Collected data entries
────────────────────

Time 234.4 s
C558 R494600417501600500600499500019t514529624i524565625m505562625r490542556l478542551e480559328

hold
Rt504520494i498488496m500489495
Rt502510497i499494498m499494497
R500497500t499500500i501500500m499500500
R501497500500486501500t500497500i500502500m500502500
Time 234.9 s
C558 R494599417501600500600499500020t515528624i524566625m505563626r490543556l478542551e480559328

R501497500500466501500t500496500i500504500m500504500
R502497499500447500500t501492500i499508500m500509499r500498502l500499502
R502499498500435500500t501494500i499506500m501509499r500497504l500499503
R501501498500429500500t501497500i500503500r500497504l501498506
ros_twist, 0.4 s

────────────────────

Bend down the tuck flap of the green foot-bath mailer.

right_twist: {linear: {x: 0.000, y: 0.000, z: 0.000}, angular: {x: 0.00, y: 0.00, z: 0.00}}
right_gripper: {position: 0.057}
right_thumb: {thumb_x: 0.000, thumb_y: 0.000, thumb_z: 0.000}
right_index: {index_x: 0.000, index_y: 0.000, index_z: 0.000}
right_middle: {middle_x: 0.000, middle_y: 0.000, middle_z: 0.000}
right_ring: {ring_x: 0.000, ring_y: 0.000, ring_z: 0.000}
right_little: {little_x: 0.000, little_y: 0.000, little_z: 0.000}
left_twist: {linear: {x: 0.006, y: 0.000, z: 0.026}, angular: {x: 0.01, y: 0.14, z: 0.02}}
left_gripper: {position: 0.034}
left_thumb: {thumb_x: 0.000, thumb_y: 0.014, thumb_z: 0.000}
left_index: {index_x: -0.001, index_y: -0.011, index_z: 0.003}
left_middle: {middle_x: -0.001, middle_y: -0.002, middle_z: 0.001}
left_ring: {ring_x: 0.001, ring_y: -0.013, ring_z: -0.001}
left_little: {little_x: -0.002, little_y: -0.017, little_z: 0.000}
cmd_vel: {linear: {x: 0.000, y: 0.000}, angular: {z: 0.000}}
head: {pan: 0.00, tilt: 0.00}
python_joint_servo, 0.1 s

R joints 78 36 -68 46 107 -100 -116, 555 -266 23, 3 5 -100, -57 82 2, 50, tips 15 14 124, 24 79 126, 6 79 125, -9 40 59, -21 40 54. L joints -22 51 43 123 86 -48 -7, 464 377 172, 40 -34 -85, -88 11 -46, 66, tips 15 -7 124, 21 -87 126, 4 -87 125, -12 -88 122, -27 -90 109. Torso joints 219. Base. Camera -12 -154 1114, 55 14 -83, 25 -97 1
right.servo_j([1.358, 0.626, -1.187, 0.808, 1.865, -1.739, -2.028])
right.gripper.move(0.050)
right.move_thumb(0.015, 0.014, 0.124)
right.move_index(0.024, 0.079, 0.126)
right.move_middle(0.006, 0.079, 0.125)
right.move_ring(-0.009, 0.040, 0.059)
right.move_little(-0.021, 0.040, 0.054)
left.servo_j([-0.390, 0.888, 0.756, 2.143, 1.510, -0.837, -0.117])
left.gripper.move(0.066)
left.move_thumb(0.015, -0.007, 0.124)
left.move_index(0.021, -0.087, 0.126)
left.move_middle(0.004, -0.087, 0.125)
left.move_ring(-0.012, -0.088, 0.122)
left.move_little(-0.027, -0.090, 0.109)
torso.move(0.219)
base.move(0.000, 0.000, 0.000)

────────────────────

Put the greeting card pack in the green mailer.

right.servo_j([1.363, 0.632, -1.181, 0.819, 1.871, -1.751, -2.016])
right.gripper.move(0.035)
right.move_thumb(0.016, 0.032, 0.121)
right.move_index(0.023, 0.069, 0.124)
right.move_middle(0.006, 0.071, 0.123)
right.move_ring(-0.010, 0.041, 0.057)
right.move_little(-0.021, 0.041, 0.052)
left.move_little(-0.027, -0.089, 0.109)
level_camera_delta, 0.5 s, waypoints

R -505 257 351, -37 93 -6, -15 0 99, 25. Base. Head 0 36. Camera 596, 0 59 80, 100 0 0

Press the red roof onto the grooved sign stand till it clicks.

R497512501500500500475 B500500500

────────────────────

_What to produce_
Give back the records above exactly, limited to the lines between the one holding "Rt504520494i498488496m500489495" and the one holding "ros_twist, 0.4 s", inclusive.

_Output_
Rt504520494i498488496m500489495
Rt502510497i499494498m499494497
R500497500t499500500i501500500m499500500
R501497500500486501500t500497500i500502500m500502500
Time 234.9 s
C558 R494599417501600500600499500020t515528624i524566625m505563626r490543556l478542551e480559328

R501497500500466501500t500496500i500504500m500504500
R502497499500447500500t501492500i499508500m500509499r500498502l500499502
R502499498500435500500t501494500i499506500m501509499r500497504l500499503
R501501498500429500500t501497500i500503500r500497504l501498506
ros_twist, 0.4 s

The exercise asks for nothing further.